Identification of potential biomarkers for 2022 Mpox virus infection: a transcriptomic network analysis and machine learning approach

Sci Rep. 2025 Jan 23;15(1):2922. doi: 10.1038/s41598-024-80519-7.

Abstract

Monkeypox virus (MPXV), a zoonotic pathogen, re-emerged in 2022 with the Clade IIb variant, raising global health concerns due to its unprecedented spread in non-endemic regions. Recent studies have shown that Clade IIb (2022 MPXV) is marked by unique genomic mutations and epidemiological behaviors, suggesting variations in host-virus interactions.

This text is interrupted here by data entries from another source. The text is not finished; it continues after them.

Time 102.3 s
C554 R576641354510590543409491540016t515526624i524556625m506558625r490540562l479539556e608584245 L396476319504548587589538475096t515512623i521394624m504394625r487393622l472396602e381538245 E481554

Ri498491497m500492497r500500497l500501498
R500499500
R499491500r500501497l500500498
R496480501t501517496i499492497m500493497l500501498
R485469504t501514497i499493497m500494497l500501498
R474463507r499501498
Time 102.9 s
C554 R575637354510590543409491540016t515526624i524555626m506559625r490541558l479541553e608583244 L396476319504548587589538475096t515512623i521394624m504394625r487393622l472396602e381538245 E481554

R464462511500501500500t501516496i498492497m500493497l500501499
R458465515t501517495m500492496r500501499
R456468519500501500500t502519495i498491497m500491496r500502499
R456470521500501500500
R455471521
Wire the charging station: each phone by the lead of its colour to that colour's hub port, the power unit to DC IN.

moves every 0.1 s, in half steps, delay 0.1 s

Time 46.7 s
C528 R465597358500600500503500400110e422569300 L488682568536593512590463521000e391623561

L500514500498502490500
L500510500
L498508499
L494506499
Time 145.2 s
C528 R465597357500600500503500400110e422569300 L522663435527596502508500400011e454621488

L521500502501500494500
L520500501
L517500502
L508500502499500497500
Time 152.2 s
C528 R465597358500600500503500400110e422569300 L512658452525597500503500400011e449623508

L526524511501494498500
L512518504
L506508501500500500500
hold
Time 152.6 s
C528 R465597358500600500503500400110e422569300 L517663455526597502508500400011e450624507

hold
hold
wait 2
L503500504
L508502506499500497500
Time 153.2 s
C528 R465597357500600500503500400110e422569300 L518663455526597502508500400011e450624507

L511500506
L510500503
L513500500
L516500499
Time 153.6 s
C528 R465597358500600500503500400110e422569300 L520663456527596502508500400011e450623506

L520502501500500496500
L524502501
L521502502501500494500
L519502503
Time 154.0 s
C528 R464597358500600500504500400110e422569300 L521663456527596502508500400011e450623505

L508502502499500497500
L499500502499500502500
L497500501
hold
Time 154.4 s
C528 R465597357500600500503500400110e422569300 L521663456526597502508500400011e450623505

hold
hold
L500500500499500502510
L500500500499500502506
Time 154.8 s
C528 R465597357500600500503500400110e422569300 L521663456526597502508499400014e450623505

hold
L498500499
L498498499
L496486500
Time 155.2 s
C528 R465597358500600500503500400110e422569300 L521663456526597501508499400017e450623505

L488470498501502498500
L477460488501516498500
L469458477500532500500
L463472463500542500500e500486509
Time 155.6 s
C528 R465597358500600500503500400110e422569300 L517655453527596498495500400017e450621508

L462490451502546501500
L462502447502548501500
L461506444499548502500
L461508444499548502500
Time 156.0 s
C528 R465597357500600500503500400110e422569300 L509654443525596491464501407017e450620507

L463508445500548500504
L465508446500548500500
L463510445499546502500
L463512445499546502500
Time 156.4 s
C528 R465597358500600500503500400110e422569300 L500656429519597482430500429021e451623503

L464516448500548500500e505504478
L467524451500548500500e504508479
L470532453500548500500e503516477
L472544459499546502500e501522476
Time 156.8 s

This study aimed to identify the differentially expressed genes (DEGs) induced by the 2022 MPXV infection through comprehensive bioinformatics analyses of microarray and RNA-Seq datasets from post-infected cell types with different MPXV clades. Subsequently, gene expression network analyses pinpoint the key DEGs, followed by their candidate drug assessment using the Drug SIGnatures DataBase (DSigDB) and validation by multiple machine learning algorithms. Comparative differential gene expression (DGE) analysis revealed 798 DEGs exclusive to the 2022 MPXV invasion in the skin cell types (keratinocytes). Intriguingly, 13 key DEGs were identified across hubs and clusters, highlighting their aberrant expressions in cell cycle regulation, immune responses, and cancer pathways. Biomarker screening via Random Forest (RF) model (selected with PyCaret from multiple models) and validation through t-distributed stochastic neighbor embedding (t-SNE) algorithm, principal component analysis (PCA), and ROC curve analysis employing Logistic Regression and Random Forest, identified 6 key DEGs (TXNRD1, CCNB1, BUB1, CDC20, BUB1B, and CCNA2) as promising biomarkers (AUC > 0.7) for clade IIb infection. This study anticipates that further investigation and clinical trials will catalyze novel detection and therapeutic options to combat 2022 MPXV infection in humans.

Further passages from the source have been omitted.